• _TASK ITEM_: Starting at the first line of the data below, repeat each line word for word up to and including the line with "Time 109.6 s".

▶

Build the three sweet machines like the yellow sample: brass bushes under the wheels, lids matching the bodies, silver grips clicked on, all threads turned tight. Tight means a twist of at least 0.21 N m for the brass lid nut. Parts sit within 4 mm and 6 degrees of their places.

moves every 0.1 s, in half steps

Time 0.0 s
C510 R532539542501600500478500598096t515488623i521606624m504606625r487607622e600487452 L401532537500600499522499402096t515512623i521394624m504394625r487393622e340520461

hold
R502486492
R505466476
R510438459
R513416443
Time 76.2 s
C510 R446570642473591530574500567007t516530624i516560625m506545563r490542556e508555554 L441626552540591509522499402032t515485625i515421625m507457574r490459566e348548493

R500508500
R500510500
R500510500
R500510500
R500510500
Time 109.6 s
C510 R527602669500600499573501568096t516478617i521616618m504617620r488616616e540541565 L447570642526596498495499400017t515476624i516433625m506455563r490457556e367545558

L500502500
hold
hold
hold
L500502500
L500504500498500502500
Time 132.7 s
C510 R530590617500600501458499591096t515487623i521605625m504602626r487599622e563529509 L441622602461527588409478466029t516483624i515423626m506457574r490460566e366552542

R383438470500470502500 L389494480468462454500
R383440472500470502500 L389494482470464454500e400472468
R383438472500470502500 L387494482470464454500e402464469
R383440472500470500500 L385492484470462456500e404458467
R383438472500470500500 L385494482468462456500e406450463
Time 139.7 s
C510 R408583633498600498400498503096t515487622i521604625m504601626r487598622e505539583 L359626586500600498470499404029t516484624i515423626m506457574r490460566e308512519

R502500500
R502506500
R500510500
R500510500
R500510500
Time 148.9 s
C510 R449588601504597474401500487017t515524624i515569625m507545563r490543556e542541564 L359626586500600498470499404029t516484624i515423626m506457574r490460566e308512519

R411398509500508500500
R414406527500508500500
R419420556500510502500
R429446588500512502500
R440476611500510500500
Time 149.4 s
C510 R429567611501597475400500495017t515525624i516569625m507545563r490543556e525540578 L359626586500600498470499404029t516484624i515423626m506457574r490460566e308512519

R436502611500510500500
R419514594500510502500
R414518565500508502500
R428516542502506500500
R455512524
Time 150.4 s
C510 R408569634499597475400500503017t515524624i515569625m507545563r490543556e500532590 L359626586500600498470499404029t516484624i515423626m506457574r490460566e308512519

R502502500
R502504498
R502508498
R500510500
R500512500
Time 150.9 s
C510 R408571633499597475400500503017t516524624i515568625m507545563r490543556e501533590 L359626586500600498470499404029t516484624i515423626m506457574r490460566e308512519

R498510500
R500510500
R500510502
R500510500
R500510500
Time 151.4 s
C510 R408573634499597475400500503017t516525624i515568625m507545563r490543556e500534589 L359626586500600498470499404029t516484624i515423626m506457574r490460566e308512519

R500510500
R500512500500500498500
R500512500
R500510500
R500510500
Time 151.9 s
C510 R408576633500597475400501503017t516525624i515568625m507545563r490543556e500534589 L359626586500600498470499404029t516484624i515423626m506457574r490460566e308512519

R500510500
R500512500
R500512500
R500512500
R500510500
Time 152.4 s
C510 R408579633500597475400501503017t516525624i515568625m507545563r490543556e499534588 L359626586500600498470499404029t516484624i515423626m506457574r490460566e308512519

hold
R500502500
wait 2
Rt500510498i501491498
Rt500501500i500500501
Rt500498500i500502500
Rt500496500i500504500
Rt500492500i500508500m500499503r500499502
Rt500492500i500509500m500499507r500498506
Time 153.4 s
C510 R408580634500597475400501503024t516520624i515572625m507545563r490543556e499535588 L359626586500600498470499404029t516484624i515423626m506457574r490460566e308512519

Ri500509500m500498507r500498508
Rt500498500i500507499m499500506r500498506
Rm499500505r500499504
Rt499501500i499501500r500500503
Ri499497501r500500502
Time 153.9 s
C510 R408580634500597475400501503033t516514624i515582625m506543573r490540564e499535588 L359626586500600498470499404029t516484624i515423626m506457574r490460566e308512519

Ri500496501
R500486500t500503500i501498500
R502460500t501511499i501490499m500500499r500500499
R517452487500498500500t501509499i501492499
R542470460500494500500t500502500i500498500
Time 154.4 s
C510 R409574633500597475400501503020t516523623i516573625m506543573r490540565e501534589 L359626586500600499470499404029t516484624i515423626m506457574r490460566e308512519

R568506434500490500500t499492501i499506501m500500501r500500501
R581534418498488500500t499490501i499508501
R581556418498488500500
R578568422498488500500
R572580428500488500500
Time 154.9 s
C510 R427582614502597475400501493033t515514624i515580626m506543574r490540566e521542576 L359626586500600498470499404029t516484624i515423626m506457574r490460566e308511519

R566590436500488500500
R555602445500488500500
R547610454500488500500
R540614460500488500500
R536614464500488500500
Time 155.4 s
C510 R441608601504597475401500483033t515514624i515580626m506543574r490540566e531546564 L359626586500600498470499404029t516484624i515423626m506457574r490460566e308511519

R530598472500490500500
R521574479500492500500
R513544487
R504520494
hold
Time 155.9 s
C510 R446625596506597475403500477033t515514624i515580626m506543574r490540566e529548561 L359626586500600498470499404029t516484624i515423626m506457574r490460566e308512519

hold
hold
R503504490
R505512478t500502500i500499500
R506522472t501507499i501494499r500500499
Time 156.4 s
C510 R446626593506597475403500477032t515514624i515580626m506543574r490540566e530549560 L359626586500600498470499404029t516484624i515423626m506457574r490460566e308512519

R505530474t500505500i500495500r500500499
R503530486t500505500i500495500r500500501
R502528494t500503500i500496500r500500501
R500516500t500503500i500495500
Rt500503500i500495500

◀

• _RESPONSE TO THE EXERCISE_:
Build the three sweet machines like the yellow sample: brass bushes under the wheels, lids matching the bodies, silver grips clicked on, all threads turned tight. Tight means a twist of at least 0.21 N m for the brass lid nut. Parts sit within 4 mm and 6 degrees of their places.

moves every 0.1 s, in half steps

Time 0.0 s
C510 R532539542501600500478500598096t515488623i521606624m504606625r487607622e600487452 L401532537500600499522499402096t515512623i521394624m504394625r487393622e340520461

hold
R502486492
R505466476
R510438459
R513416443
Time 76.2 s
C510 R446570642473591530574500567007t516530624i516560625m506545563r490542556e508555554 L441626552540591509522499402032t515485625i515421625m507457574r490459566e348548493

R500508500
R500510500
R500510500
R500510500
R500510500
Time 109.6 s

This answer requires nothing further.